Techniques and websites to assist with minor operations
Mr. A. Ismail MBChB MRCS (Eng)
SHO in Plastic Surgery
St Thomas’ Hospital
London SE1 7EH, UK.
Miss K. Jarvi MBChB(Hons) MRCS (Eng)
Registrar in General Paediatric Surgery
Barts and The London NHS Trust.
Dr G Elias MB ChB
Leeds Vocational Training Scheme.
Minor surgical operations are more frequently being undertaken by General Practitioners. These procedures include excision of benign lesions such as sebaceous cysts and lipomas, and excision biopsies of possible skin neoplasms. During our surgical training we have noted several techniques and found websites that have been useful to our practice and are worth considering for minor surgery.

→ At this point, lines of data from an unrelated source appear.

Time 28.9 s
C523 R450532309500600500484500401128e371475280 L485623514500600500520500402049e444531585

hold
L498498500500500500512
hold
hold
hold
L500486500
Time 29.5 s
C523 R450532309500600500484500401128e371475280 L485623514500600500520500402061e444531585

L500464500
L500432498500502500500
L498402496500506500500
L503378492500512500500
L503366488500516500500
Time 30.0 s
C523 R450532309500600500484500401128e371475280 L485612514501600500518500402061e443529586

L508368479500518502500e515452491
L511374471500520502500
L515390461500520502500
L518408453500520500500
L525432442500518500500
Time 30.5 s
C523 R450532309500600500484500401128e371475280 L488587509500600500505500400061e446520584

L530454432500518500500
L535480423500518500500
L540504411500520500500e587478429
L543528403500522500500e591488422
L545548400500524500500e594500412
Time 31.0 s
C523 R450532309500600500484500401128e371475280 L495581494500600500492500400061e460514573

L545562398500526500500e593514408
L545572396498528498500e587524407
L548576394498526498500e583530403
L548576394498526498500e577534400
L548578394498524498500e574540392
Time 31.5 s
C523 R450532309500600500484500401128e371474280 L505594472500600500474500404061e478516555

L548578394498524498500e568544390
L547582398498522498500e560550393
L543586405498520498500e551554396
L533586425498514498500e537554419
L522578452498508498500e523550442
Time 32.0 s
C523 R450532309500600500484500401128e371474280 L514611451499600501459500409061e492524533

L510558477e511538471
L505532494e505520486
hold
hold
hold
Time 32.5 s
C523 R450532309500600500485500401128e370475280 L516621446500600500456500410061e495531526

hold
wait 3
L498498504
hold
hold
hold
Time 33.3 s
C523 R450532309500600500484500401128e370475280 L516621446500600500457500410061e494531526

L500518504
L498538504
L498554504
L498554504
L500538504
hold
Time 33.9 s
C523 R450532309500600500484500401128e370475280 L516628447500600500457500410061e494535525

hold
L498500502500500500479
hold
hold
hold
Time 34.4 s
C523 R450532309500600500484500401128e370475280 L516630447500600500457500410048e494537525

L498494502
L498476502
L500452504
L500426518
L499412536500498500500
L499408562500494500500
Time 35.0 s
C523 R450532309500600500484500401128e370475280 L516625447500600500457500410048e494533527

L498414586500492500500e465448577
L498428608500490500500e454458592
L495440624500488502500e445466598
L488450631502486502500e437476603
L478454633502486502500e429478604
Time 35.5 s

Incisions require planning and consideration of ultimate scar placement. The incision to be made should be marked with ink before administration of local anaesthesia which may distort the appearance of the lesion. Fine-tipped sterile marking pens, or 'Sommerlad' pens and bonnie blue ink produce more precise markings than felt-tip pens. Margins taken should be measured accurately and documented in the operation note. Excision margins for basal- and squamous cell carcinomas are available on the British Association of Dermatology website: www.bad.org.uk
A mixture of lidocaine and bupivicaine provides quick, long-lasting anaesthesia. For larger lesions, a lower concentrations of local anaesthetic (i.e 1% rather than 2%) allows a greater volume to be used. Adrenaline should not be used in extremities with an end-arterial supply, such as digits. Information on local anaesthetics is available at www.4um.com/tutorial/anaesth/Locals.htm
Mobile skin should be fixed with the non-incising hand or with the aid of an assistant. The blade should be kept perpendicular to the skin surface. Incisions are best made along lines of relaxed tension (Langer's Lines). On the face these can be identified by asking the patient to frown or smile. Langer's lines are shown at http://www.fpnotebook.com/SUR32.htm. Skin hooks can be more useful than forceps when retracting and excising small lesions.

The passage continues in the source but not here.